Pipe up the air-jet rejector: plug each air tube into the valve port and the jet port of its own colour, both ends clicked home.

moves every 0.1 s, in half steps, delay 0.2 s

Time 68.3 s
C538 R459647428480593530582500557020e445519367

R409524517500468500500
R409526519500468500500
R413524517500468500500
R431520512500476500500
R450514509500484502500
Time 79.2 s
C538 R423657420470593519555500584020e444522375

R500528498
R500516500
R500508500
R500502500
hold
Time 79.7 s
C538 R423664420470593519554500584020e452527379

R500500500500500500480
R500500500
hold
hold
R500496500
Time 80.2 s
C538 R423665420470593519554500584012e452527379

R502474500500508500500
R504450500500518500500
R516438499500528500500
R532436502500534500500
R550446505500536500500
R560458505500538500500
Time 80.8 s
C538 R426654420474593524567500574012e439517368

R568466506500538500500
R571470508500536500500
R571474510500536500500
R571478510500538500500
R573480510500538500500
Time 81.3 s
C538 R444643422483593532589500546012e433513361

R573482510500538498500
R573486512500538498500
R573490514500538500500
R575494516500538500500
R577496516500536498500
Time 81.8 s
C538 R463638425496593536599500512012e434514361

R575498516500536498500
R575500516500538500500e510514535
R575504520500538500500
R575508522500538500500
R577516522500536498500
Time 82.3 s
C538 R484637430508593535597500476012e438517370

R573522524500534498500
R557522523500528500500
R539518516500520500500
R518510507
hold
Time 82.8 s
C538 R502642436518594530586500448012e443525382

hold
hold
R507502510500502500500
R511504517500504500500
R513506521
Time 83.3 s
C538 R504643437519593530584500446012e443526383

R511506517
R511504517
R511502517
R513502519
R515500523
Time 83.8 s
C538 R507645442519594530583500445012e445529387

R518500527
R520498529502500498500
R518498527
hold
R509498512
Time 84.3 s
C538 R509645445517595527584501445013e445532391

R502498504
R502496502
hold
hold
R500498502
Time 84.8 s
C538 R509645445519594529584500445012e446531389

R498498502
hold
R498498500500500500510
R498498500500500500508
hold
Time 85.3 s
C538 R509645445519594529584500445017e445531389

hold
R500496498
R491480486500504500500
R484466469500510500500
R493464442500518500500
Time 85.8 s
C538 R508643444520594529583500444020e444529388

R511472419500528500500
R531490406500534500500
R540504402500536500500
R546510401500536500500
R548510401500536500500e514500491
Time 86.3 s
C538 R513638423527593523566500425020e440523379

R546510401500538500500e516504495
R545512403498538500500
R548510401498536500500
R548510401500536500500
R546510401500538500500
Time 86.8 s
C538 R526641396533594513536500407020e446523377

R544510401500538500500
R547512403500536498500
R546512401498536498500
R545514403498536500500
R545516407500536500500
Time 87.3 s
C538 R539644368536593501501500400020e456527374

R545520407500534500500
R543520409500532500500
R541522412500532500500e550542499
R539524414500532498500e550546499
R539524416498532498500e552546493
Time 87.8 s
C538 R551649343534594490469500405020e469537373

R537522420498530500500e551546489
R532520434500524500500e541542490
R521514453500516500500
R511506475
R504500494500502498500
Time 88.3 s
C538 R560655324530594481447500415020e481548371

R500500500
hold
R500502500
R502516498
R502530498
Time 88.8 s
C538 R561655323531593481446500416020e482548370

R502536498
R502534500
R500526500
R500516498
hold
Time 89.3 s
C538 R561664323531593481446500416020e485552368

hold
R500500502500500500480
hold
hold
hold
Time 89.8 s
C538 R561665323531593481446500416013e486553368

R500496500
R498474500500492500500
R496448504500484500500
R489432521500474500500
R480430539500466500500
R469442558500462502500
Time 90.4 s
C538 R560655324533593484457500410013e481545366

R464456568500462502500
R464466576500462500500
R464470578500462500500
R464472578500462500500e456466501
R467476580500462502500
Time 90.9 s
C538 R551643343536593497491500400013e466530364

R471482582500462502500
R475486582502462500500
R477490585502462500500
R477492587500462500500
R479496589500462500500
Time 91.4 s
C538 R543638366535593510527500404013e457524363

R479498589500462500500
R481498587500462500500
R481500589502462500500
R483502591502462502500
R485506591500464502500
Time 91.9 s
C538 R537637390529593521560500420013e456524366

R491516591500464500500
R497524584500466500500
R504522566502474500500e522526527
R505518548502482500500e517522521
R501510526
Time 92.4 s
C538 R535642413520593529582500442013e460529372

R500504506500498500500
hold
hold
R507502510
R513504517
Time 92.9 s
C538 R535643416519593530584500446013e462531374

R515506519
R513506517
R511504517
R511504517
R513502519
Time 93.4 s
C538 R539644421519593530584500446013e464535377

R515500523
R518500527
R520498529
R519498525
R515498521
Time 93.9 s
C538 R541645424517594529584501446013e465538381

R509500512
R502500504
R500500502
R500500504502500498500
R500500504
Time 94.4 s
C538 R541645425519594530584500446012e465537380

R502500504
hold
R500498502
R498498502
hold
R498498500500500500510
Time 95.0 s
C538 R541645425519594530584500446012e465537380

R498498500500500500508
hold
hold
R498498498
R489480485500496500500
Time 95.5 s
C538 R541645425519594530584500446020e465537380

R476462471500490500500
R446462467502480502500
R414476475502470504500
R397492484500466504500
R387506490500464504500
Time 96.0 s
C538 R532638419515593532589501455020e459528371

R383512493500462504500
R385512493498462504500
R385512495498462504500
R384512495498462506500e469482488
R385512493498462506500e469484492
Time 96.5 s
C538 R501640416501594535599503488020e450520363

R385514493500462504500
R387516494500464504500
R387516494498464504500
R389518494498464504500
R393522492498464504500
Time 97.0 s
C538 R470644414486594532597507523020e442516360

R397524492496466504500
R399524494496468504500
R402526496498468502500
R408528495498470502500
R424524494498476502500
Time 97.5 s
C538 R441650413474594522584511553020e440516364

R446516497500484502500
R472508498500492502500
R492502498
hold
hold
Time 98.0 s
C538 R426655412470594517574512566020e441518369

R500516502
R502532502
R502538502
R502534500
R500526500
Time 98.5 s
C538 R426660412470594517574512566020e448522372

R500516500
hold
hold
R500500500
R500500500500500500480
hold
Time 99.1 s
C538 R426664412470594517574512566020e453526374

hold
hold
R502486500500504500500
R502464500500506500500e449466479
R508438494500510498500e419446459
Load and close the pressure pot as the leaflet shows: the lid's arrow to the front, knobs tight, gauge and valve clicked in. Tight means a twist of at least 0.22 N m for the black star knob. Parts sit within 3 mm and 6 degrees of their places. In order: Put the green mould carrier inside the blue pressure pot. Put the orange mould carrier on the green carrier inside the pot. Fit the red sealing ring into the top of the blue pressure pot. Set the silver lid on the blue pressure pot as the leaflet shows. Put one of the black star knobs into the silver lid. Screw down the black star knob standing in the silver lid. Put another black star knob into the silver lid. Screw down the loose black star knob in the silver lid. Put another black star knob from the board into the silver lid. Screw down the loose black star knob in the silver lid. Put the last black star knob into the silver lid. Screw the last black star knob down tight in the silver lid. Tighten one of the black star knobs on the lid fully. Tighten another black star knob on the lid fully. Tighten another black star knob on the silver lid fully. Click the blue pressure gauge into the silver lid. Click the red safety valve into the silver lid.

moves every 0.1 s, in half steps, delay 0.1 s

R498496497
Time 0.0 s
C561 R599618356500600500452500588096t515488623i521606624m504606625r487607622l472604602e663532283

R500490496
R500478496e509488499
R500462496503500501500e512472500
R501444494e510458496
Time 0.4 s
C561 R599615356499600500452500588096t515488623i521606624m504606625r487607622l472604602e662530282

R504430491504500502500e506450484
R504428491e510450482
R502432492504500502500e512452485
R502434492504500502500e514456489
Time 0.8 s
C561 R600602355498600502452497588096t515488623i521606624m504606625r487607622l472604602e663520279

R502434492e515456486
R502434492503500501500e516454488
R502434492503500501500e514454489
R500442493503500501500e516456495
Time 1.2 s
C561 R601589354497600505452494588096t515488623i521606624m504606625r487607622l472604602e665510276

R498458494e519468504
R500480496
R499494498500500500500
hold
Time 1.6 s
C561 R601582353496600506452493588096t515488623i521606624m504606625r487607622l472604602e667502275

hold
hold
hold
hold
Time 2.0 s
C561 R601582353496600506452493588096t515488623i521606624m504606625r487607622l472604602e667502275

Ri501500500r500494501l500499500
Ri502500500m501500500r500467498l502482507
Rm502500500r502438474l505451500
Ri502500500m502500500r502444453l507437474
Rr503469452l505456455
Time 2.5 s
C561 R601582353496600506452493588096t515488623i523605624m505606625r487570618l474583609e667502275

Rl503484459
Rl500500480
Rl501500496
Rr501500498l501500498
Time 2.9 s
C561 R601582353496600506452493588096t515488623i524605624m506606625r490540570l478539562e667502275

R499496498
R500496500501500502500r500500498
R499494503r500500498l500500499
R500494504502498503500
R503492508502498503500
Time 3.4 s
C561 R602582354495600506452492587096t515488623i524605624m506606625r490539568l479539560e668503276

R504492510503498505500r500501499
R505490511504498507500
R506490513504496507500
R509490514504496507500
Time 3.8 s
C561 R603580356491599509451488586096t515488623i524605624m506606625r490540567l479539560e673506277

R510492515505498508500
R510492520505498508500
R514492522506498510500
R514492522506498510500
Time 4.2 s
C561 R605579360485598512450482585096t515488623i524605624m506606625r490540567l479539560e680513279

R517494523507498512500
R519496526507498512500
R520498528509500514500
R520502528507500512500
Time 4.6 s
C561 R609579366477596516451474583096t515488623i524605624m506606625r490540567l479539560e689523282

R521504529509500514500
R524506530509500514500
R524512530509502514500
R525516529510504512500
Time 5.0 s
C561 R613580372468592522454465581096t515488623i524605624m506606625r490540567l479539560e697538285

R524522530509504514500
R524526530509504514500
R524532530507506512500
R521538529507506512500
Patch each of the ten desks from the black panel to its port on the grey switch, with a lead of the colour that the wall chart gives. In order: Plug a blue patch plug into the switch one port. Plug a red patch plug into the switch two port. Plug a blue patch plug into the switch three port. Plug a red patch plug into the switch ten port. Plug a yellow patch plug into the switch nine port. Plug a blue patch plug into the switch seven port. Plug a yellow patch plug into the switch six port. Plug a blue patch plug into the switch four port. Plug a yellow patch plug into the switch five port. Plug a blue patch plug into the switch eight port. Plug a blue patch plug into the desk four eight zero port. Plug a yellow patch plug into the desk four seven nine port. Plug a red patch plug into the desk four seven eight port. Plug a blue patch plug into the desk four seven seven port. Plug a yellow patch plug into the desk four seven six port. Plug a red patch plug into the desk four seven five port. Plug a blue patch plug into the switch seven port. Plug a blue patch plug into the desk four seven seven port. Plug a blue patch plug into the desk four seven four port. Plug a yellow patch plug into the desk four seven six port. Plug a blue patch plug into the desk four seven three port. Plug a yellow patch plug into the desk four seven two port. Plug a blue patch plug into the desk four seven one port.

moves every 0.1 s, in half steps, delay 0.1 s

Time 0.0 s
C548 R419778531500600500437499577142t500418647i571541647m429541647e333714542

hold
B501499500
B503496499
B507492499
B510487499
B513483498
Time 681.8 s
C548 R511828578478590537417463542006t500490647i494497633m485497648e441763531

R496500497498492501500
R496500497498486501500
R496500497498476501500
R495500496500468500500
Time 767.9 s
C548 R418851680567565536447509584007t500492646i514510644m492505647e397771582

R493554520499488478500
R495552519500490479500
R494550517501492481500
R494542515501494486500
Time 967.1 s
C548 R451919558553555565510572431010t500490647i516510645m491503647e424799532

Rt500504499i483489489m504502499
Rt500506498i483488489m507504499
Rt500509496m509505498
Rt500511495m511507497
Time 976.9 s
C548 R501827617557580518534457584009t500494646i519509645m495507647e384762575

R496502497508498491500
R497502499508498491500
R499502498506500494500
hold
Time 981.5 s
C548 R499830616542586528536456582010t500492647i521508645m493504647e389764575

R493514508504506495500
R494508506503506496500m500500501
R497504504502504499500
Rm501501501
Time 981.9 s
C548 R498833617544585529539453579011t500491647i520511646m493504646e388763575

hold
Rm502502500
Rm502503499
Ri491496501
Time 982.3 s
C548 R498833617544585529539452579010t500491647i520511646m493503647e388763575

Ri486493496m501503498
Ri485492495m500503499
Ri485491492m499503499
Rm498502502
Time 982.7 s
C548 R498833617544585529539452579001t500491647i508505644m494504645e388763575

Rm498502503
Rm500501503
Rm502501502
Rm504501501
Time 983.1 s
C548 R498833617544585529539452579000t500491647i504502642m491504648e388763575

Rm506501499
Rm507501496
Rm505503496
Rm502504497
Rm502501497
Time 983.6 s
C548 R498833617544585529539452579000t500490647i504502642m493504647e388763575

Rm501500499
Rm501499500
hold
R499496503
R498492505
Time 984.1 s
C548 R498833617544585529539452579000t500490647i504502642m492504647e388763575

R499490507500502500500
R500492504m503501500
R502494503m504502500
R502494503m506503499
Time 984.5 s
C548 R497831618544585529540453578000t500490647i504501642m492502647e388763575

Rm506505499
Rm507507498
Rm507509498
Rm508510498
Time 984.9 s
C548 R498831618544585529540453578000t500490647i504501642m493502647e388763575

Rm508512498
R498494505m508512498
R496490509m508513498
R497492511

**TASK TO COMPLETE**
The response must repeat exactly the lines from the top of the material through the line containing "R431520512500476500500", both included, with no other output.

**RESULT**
Pipe up the air-jet rejector: plug each air tube into the valve port and the jet port of its own colour, both ends clicked home.

moves every 0.1 s, in half steps, delay 0.2 s

Time 68.3 s
C538 R459647428480593530582500557020e445519367

R409524517500468500500
R409526519500468500500
R413524517500468500500
R431520512500476500500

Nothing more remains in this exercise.